2. Why do Waker and Buddy seem to believe that (only) Zooey has forgiven Seymour for his suicide? (Page 68)
a. I have no idea about this. If I were to take a stab at it, from a very rational, non-literary point of view, I’d suggest it is because he is the youngest and seemingly least entwined with Seymour. Besides good actors seldom make good poets (the reverse is also often true).
3. What are we to make of Salinger’s description of Bessie as (among other things) “a refreshing eyesore”? (Page 74)
a. I see this as a commentary on New York style which is often associated with the transitory and the superficial. Because there is so much of it, anything different, even that which is not aesthetically pleasing, becomes refreshing.
4. What do you make of the dynamics between Zooey and Bessie? Why is he so rude to her at times?

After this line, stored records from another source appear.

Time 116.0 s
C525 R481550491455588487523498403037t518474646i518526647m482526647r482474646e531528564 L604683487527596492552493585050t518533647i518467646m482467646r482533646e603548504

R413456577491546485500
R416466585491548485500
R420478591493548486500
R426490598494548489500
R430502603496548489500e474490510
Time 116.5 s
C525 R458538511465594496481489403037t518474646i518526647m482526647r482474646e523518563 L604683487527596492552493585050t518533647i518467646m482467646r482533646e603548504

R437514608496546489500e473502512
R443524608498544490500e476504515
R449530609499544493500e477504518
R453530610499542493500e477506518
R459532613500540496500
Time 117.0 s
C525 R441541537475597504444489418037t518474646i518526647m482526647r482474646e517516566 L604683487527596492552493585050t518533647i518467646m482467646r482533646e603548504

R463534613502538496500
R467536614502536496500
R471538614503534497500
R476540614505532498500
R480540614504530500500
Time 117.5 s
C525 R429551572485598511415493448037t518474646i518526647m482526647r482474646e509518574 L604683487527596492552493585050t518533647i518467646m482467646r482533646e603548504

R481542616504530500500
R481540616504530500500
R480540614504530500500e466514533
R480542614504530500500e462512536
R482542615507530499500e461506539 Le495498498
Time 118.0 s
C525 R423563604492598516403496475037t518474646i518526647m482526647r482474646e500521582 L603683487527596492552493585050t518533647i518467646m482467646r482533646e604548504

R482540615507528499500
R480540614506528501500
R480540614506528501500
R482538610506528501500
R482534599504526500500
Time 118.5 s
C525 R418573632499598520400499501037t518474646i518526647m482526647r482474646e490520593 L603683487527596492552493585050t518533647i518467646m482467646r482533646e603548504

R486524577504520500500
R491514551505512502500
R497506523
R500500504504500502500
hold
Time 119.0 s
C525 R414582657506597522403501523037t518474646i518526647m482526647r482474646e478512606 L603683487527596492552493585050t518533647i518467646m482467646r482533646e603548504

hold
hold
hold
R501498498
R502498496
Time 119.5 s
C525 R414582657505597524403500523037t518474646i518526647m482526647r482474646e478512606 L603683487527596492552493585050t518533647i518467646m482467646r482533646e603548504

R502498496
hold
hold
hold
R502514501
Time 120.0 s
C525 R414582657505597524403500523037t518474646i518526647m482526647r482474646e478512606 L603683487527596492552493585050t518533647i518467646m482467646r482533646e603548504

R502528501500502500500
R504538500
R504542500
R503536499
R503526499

a. Clearly, Bessie stopped being a mother figure to her children long ago. Though she still has the mothering role of worrying about them and their lives. Their early success and independence have supplanted her ability to occupy the role with any real authority.
5. Why doesn’t Buddy kill himself?
a. Buddy is the Salinger that Salinger can’t kill. In killing Seymour, Salinger has killed an idealized version of himself. But he is unable to kill, perhaps unable to contain Buddy, the logorrheic, wannabe whose hatred of academics stems from his own failures (or at least lesser ability). As Salinger strives for Zen-like perfection he realizes the need to cast off the idealized vision, but never makes it to the next step of killing off or at least changing Buddy.
6. Why doesn’t Zooey want to marry? What do you make of the reason he gives Bessie about preferring the window seat of trains? (Page 105)
a. Psychologically, I am sure there is some Freudian Oedipal thing going on here as this scene concentrates so much on the Bessie and Zooey relationship. Beyond that, I’d say it says a good deal about the role of women at the time.